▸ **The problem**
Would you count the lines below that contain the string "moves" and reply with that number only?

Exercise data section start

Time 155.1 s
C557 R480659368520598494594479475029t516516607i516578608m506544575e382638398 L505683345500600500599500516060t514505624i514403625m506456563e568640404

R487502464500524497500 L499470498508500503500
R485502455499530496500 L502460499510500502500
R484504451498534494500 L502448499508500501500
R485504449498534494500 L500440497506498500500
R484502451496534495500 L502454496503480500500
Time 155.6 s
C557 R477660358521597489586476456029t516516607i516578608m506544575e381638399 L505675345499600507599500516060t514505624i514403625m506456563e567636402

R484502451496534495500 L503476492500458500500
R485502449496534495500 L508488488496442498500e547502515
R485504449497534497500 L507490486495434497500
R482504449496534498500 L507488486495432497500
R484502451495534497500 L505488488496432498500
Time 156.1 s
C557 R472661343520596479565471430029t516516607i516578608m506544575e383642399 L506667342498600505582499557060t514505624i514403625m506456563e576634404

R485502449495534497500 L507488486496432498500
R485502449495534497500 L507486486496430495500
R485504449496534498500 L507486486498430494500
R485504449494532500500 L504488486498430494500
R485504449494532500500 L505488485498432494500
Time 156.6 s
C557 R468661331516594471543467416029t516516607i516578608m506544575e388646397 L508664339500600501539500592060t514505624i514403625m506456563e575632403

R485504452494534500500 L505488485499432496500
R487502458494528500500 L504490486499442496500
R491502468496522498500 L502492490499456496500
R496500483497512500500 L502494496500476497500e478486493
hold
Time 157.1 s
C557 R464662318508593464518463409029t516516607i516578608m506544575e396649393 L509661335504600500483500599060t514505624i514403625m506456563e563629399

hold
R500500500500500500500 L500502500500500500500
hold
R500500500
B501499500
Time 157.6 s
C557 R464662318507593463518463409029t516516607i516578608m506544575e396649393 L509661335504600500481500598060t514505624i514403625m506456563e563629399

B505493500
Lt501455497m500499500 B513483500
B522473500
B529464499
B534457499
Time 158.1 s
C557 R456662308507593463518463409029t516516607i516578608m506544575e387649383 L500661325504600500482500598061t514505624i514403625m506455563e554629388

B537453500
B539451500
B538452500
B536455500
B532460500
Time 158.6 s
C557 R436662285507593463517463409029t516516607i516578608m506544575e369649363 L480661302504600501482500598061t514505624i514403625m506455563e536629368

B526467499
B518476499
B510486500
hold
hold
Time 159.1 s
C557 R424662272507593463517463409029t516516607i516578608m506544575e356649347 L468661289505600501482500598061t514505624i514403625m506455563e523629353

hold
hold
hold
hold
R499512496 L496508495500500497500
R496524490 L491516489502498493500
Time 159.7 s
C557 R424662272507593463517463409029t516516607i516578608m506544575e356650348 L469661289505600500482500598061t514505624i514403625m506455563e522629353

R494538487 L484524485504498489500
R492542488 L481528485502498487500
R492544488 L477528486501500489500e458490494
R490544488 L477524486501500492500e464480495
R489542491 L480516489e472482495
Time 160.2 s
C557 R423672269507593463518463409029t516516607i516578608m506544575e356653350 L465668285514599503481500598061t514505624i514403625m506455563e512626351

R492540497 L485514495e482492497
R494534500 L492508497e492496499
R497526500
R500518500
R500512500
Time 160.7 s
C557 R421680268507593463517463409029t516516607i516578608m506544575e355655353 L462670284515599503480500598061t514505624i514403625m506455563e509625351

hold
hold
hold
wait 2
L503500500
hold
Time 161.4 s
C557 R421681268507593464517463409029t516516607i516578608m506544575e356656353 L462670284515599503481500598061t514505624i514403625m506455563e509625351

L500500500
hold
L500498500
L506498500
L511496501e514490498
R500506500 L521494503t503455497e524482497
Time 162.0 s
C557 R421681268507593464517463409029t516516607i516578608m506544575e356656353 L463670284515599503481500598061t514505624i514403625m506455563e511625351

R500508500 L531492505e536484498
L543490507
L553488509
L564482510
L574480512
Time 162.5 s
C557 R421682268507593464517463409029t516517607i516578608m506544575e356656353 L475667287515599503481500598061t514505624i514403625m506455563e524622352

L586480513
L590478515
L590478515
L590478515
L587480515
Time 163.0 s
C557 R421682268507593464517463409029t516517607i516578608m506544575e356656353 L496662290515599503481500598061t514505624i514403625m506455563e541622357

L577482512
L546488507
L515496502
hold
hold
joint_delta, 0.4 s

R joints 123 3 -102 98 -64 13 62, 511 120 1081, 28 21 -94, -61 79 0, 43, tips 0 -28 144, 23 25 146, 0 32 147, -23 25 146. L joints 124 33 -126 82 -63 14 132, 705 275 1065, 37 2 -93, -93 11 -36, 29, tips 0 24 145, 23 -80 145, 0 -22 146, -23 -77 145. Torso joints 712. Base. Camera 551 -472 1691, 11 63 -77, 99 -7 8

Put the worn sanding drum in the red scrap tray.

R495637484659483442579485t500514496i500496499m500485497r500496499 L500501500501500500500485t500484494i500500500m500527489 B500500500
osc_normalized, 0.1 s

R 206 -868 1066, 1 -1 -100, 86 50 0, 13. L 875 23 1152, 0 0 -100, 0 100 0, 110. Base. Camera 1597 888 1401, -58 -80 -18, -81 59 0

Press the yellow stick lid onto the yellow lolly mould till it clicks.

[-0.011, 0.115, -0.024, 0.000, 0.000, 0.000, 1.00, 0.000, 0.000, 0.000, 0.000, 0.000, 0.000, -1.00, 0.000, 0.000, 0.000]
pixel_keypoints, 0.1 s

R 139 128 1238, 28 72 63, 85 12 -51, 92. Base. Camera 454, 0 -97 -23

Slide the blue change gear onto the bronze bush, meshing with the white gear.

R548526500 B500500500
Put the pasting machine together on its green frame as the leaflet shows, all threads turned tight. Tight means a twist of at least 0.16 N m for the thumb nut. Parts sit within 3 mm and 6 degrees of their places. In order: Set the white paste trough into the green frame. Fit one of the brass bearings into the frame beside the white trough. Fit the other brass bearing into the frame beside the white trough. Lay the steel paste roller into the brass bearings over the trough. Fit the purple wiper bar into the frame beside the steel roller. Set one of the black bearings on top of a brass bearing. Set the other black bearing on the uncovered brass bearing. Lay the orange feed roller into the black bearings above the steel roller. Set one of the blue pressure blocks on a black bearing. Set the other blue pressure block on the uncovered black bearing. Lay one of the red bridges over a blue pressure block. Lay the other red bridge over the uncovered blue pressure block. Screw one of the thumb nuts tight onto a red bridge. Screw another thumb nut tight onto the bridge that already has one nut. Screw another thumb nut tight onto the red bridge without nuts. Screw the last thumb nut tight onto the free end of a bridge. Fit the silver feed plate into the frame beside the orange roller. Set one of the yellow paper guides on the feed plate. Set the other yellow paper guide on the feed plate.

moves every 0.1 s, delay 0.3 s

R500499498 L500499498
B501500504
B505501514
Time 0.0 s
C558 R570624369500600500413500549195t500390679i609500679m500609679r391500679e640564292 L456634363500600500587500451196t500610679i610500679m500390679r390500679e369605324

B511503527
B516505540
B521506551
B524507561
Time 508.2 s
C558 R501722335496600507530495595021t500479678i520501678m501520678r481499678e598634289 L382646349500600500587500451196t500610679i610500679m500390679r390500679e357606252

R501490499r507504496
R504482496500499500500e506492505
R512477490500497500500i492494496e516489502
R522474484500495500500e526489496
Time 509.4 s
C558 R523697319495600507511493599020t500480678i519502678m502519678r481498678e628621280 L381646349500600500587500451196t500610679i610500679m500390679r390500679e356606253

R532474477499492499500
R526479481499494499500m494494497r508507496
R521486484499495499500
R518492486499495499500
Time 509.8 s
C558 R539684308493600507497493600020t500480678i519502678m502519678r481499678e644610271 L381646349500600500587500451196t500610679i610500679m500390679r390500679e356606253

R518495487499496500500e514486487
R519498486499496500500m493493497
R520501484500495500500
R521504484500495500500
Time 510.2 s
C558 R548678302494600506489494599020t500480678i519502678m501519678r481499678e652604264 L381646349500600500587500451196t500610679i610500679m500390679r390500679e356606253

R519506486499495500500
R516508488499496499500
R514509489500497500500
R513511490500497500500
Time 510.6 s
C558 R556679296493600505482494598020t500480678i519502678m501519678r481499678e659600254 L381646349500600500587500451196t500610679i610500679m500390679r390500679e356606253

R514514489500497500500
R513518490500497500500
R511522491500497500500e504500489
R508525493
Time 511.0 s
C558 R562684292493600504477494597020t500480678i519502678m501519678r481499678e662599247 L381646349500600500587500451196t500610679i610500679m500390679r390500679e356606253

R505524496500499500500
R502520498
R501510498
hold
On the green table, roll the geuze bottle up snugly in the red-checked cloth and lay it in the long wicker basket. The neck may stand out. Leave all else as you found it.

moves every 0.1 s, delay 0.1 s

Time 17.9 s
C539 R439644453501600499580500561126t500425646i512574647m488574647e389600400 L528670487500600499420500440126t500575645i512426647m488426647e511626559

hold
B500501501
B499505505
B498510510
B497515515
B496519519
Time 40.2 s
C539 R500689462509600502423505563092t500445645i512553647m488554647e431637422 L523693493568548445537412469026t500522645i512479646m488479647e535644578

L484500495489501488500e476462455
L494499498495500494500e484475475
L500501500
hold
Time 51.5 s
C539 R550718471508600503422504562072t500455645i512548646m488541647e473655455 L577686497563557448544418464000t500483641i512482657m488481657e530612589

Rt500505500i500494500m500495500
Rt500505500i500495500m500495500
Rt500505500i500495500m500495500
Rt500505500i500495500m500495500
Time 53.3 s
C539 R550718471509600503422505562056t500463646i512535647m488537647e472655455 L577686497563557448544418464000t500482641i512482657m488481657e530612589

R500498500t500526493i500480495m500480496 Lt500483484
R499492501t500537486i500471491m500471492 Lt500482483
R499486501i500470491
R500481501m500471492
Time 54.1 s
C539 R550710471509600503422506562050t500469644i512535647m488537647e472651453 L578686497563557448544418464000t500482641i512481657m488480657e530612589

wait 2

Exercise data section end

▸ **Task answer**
2